In summary, our contributions are as follows.

-Routine Recovery. We present a multistage approach to align FCGs where the calling routines are preserved as much as possible. -Edge Embedding Algorithm. We propose a method to embedding edges in FCGs, and an algorithm to recover caller-callee relationships between functions with abilities to distinguish modifications like function inline. -Scalable Design. Compared to existing algorithms, our algorithm is parallelable (the procedure can be speeded up via multi-processing) and incrementable (the results would be expanded when given extra knowledge) besides high precision. -Better Performance. Compared to popular commercial binary diffing tools, our prototype can perform 35% better precision and 25% better recall on average within cross-version binaries.

In this section, we address the problem to study, challenges facing, and reasonable ways to solve them. Some important symbols are defined as well.

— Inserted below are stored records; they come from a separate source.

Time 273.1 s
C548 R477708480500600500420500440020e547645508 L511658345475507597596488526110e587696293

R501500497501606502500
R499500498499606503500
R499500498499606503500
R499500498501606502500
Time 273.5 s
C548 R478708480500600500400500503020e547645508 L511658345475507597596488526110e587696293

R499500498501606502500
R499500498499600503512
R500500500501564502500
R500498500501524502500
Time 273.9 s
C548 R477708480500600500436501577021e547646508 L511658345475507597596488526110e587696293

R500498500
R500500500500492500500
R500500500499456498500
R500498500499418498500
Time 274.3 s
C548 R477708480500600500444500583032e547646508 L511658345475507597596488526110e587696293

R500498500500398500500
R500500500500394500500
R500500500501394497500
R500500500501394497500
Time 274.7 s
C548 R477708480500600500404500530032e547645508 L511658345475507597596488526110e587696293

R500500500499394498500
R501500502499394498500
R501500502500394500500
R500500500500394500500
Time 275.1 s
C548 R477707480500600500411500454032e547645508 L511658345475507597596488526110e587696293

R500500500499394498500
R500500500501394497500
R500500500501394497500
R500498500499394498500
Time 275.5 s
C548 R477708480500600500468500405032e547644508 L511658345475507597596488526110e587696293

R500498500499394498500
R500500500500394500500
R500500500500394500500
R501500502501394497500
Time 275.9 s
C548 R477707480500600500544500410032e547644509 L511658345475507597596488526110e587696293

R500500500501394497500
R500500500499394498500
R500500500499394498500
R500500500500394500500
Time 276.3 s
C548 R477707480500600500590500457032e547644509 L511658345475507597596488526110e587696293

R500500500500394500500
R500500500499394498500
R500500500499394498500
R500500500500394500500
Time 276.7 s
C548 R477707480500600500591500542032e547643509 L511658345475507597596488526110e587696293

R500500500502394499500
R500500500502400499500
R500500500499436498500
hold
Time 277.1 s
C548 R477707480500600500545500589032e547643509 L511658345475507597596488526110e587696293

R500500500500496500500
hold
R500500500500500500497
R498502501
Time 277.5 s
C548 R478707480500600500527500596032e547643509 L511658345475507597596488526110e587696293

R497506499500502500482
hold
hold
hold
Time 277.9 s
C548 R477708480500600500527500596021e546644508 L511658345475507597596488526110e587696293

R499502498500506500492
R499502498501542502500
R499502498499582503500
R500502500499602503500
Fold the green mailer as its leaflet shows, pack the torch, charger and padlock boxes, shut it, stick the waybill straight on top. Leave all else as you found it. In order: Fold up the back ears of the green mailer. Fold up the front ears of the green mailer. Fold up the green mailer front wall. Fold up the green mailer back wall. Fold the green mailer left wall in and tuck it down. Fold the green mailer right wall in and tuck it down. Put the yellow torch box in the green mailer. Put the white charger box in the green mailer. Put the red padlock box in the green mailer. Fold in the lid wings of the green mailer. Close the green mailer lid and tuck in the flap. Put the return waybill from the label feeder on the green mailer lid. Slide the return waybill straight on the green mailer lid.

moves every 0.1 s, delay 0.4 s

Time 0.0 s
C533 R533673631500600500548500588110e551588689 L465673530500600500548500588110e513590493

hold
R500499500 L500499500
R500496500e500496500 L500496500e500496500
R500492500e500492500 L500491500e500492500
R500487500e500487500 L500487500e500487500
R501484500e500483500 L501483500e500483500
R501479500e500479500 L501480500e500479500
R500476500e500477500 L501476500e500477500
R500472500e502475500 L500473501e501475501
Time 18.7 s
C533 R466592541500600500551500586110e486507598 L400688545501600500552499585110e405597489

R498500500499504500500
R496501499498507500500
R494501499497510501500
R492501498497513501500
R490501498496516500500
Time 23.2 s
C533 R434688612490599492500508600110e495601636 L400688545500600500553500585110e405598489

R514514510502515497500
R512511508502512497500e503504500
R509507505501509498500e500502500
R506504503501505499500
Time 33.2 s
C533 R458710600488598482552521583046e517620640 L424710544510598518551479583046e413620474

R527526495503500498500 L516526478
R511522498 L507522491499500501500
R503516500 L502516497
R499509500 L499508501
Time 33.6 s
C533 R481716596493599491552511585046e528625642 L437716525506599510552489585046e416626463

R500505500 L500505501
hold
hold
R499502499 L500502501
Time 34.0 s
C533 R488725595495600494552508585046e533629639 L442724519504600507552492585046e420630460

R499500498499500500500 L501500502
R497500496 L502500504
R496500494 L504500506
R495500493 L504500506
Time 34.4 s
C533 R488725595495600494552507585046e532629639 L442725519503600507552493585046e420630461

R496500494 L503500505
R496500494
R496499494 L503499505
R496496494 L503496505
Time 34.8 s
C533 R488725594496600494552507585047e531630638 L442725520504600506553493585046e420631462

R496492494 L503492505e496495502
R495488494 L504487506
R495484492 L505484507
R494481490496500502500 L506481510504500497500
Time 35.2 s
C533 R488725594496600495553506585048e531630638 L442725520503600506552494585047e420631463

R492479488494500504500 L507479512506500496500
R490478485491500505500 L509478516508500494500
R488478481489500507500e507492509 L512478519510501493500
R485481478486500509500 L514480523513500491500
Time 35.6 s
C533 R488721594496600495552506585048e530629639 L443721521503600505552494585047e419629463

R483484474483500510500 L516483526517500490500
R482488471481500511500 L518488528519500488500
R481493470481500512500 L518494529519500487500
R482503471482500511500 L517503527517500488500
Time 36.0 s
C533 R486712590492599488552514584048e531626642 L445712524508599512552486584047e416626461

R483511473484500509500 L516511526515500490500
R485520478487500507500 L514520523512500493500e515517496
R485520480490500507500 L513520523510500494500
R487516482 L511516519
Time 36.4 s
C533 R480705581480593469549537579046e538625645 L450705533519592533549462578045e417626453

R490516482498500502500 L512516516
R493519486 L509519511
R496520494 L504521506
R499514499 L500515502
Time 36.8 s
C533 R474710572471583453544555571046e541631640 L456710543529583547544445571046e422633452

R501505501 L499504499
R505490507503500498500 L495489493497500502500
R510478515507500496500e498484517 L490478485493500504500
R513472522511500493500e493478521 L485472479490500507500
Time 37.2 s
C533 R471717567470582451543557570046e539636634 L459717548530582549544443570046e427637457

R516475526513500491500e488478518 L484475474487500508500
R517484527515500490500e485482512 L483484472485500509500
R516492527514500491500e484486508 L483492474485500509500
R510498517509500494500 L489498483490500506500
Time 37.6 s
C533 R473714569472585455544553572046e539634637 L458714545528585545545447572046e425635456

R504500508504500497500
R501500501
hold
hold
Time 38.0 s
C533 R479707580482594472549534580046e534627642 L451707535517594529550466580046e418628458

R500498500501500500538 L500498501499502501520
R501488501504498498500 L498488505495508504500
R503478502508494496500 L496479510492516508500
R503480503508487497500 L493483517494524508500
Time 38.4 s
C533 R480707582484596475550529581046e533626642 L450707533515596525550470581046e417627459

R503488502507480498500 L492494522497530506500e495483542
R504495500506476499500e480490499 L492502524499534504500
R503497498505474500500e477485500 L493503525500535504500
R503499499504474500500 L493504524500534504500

Existing function matching methods can be roughly classified into two categories. One is pairwise matching, which searches common functions in a pair of programs. The other is library matching, which represents functions in brief forms (i.e., embedding) and searches a new function from a pre-built representation library. Function alignment is a kind of pairwise matching, but differs from function matching methods. Function matching methods aim to find two functions exactly the same. In contrast, function alignment tries to find functions of the same use (namely, functionally equal). Considering an example of algorithmic upgrade, suppose an old program A has a routine: "Input → Encrypt → MD5 → Output". And a new program B has a routine: "Input → Encrypt → SHA1 → Output". In both program A and B, the Input, Output and Encrypt are exactly the same. Usually, Function matching methods [7, 15] will mark the SHA1 and MD5 as different and the relationships with both Input and Output are ignored. But function alignment should mark that SHA1 and MD5 are of the same use (both are hash functions) and the calling routine stays successive. This makes alignment methods robust when figuring out the main routine of a program, especially when some components were changed. We regard alignment as a relationships-defined procedure, and formally define the function alignment as follows.

Function Alignment: given a target program P trgt and a template program P tmpl , function alignment aims to find a function mapping A(F tmpl ) → F trgt between FCGs from P tmpl to P trgt , where F trgt are functional equal to F tmpl .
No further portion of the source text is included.